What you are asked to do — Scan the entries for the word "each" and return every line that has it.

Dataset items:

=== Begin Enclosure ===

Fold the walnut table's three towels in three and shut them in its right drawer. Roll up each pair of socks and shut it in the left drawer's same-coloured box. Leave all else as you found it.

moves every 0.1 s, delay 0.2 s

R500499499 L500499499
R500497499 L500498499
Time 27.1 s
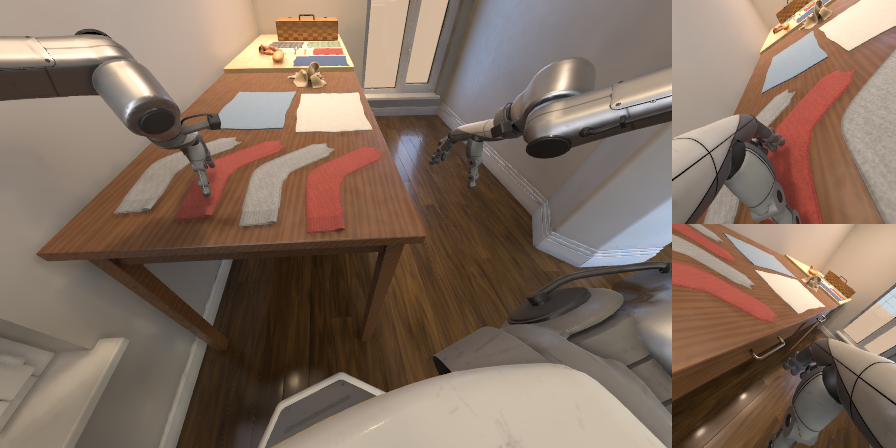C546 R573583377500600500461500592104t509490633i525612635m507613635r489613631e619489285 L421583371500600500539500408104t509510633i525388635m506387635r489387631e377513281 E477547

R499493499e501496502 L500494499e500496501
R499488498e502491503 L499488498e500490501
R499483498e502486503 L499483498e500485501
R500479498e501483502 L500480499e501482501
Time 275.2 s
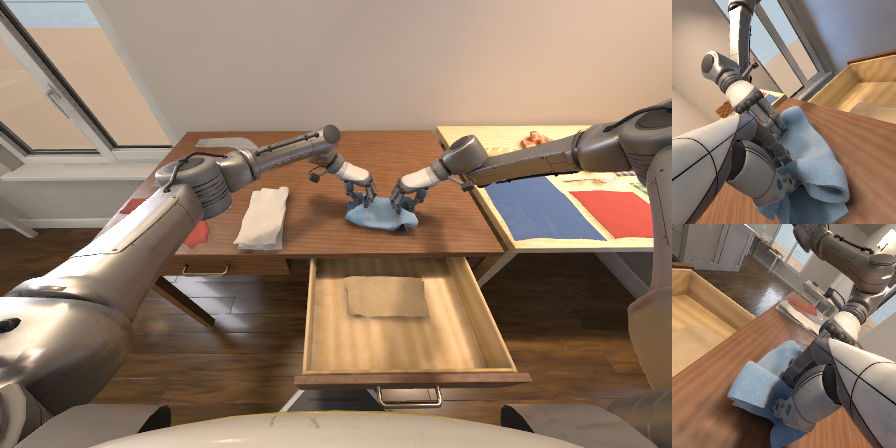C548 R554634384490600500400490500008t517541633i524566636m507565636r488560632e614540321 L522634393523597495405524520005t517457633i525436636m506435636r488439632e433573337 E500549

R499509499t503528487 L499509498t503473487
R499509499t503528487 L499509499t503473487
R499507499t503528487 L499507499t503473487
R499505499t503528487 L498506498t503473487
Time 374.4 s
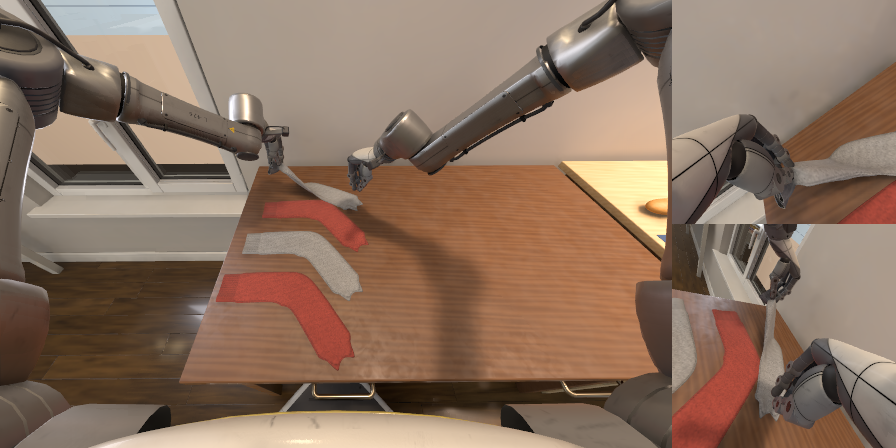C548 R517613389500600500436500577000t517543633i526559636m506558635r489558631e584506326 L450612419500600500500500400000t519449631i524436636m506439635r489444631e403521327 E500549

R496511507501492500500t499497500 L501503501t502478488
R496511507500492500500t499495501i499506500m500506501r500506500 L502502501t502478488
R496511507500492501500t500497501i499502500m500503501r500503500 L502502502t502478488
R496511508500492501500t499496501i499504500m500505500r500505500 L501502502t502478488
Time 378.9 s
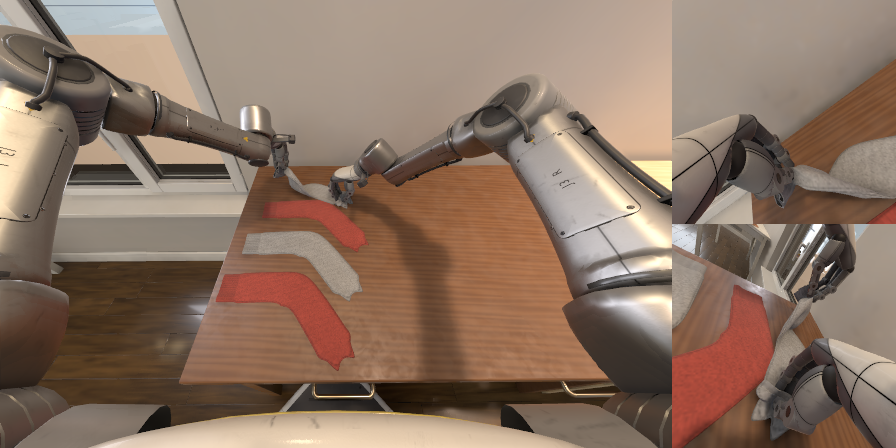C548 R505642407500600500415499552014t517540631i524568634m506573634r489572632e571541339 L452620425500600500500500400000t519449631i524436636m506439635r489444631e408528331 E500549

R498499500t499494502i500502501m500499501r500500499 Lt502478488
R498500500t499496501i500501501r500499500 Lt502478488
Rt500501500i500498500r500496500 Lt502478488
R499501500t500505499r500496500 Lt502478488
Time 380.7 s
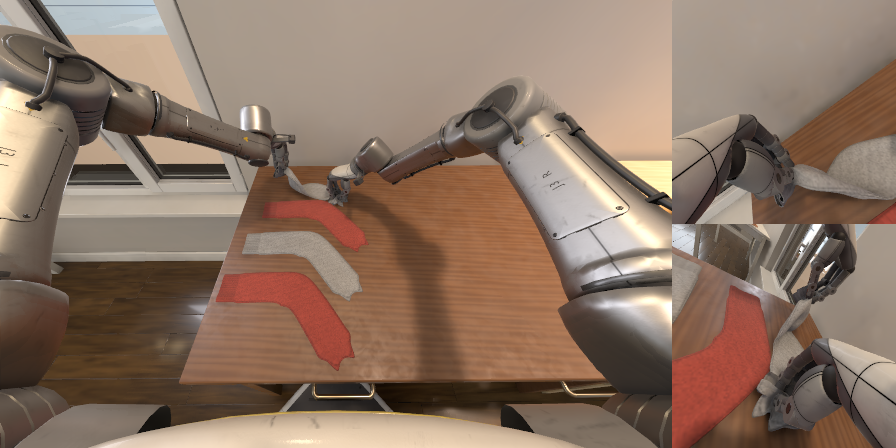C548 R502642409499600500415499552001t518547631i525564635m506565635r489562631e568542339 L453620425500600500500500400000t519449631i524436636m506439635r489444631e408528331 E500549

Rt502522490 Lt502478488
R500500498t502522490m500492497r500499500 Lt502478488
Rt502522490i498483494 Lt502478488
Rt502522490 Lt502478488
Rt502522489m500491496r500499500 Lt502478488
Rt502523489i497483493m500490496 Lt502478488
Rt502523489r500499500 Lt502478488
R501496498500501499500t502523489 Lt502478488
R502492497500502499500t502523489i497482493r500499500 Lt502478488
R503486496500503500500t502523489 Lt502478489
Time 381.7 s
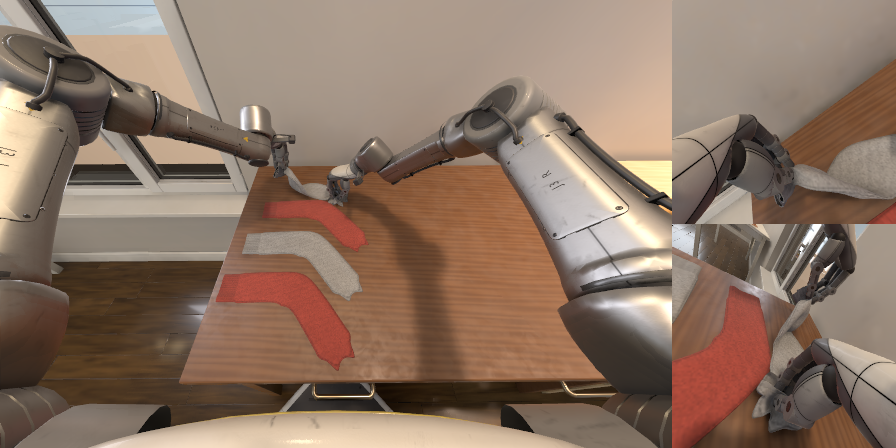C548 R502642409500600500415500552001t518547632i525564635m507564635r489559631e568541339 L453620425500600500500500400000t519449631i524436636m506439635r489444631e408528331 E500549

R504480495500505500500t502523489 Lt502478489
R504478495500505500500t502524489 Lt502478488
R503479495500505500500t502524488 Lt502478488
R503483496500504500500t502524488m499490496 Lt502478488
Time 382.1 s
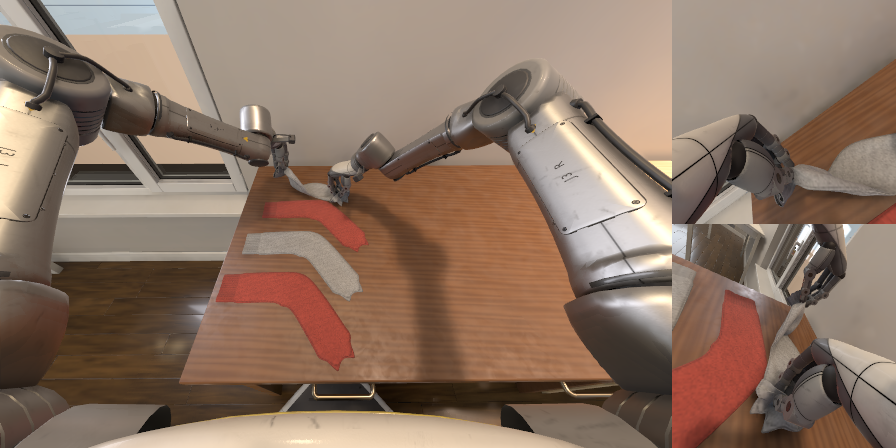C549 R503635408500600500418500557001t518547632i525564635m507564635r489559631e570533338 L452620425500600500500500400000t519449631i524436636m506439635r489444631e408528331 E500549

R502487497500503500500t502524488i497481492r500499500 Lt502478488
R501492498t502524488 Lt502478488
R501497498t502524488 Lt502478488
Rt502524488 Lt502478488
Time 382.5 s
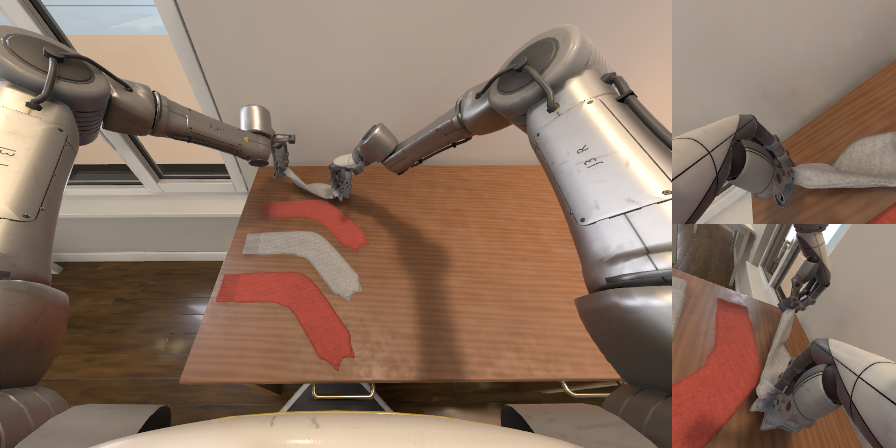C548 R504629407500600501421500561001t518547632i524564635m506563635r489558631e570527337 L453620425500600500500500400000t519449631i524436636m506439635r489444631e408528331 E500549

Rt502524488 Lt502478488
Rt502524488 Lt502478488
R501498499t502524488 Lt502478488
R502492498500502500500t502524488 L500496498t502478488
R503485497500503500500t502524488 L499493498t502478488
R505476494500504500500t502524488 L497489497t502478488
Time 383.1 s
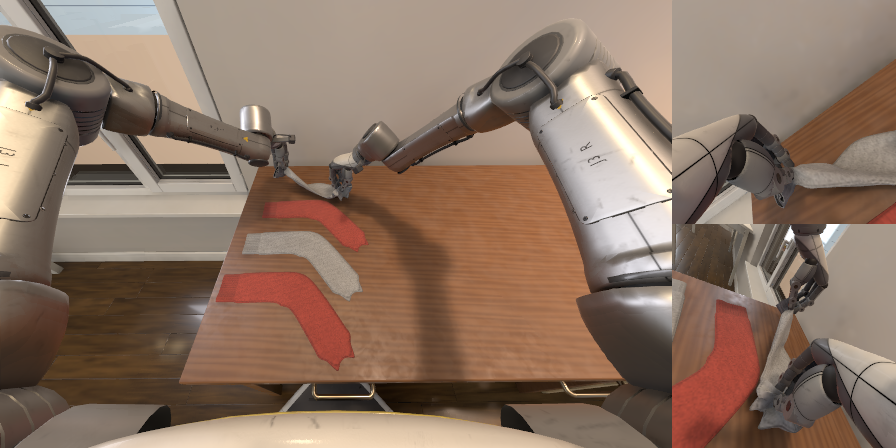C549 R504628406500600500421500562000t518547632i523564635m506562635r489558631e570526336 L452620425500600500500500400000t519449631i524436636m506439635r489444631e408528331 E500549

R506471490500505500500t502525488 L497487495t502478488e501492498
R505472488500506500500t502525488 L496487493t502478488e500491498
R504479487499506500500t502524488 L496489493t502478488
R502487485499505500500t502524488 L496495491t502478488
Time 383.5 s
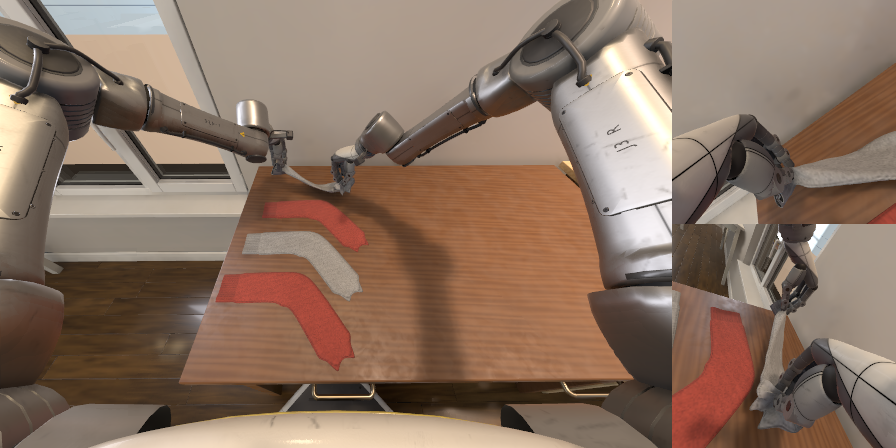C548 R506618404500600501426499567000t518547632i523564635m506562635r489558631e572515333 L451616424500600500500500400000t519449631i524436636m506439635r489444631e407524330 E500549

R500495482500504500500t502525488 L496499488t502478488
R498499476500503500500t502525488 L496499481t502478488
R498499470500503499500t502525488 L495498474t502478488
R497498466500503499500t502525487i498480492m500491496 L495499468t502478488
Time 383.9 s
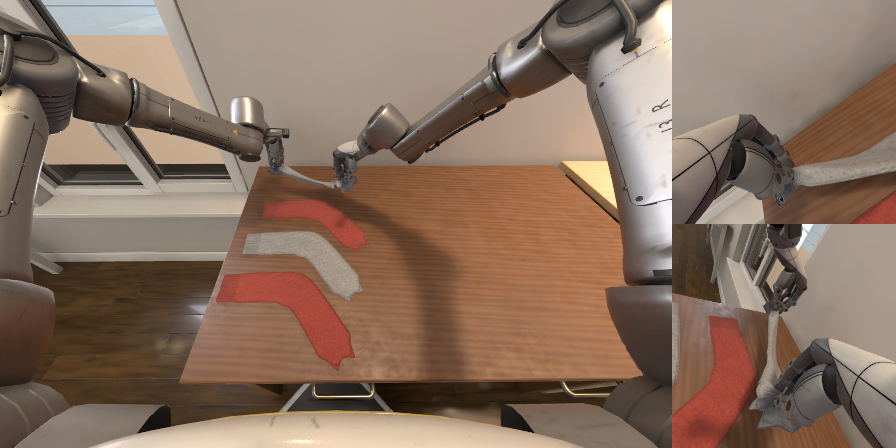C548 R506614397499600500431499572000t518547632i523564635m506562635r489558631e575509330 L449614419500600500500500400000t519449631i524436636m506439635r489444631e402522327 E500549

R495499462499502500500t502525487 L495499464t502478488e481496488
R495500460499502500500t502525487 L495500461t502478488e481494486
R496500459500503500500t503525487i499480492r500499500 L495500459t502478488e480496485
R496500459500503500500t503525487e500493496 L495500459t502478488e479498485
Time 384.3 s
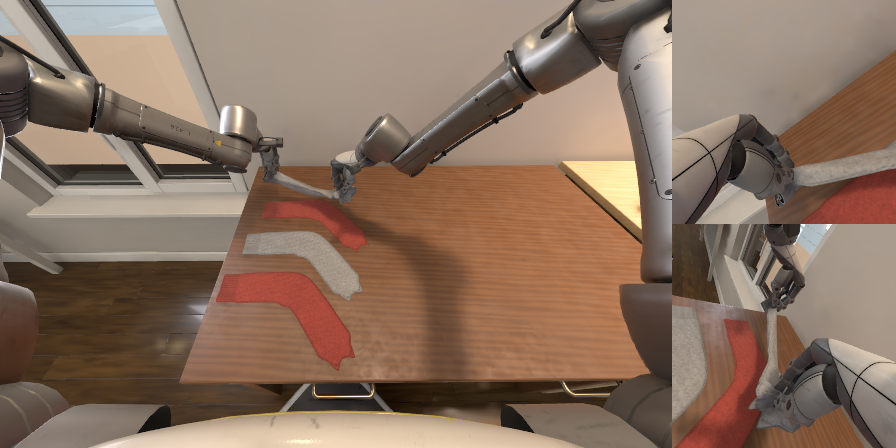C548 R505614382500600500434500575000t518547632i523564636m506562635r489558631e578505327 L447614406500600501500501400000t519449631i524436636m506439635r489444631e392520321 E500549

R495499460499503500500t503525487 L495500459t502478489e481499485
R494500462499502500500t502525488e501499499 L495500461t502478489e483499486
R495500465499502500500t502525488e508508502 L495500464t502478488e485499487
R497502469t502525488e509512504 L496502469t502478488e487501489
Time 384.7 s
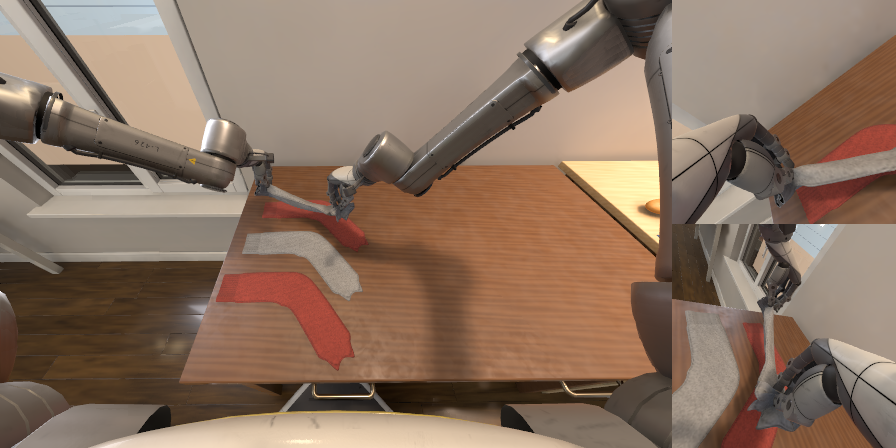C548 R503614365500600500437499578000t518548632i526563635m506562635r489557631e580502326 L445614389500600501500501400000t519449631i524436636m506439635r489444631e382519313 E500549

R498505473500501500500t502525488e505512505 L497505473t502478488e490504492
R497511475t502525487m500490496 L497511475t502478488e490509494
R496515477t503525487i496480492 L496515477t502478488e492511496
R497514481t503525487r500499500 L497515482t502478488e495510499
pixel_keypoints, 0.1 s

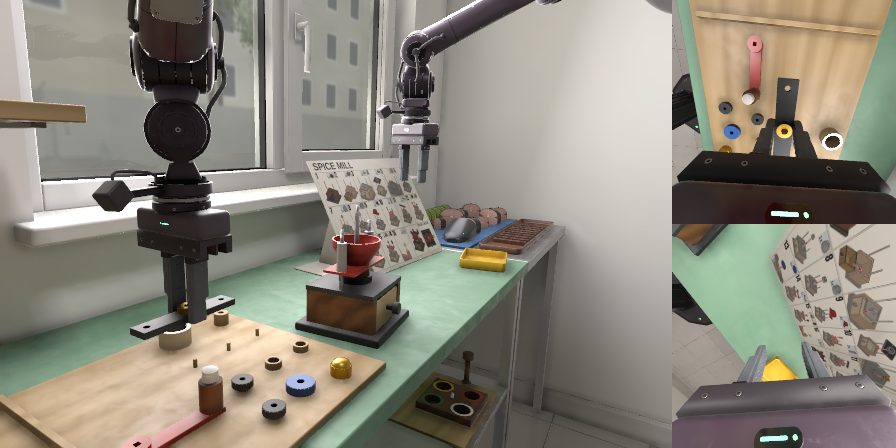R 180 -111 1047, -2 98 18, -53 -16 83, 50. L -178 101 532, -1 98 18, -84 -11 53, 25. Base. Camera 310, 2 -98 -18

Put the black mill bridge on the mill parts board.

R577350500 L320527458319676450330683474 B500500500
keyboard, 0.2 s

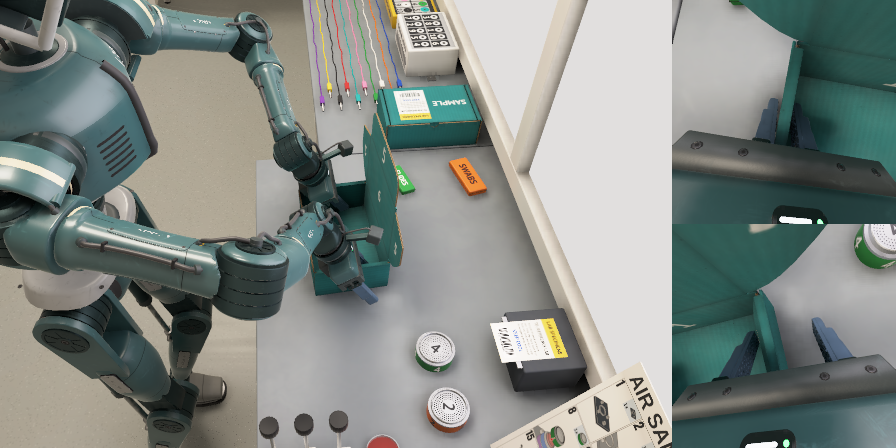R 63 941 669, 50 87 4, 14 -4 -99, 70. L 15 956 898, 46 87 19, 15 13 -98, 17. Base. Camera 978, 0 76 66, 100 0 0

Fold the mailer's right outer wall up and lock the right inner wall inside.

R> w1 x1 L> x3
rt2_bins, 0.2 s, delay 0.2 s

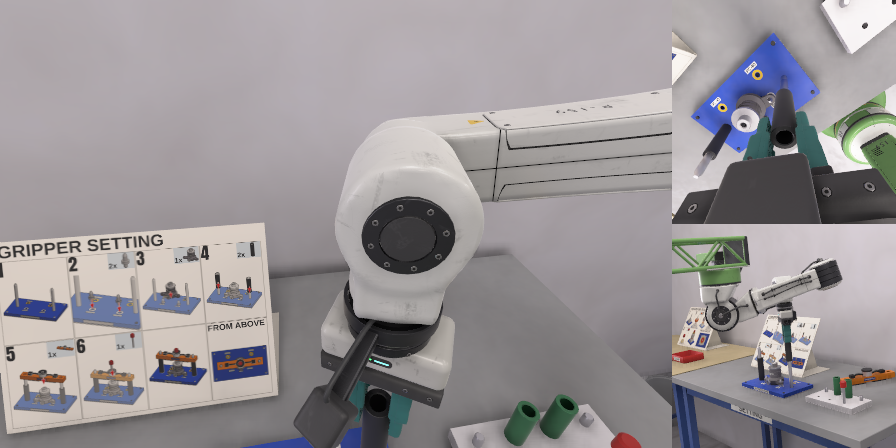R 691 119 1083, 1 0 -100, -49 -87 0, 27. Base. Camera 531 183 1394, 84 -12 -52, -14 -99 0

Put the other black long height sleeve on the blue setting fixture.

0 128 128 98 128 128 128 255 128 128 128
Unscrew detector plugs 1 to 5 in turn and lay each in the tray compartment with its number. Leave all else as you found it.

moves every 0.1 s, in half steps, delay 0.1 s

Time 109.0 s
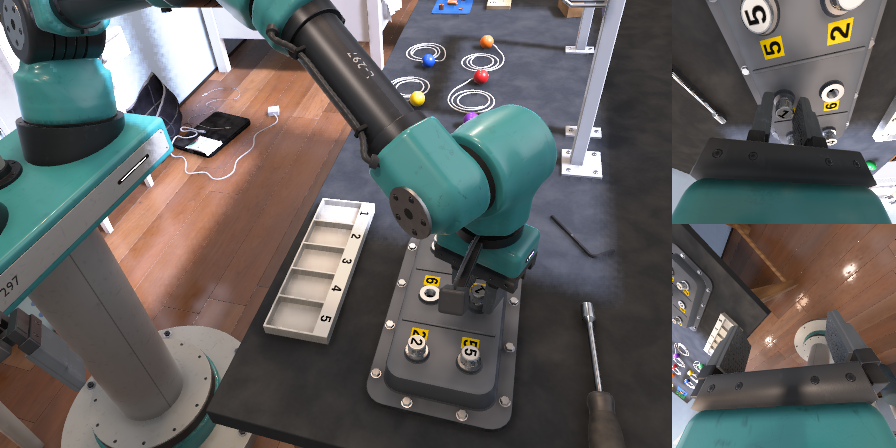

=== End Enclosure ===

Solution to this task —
Fold the walnut table's three towels in three and shut them in its right drawer. Roll up each pair of socks and shut it in the left drawer's same-coloured box. Leave all else as you found it.
Unscrew detector plugs 1 to 5 in turn and lay each in the tray compartment with its number. Leave all else as you found it.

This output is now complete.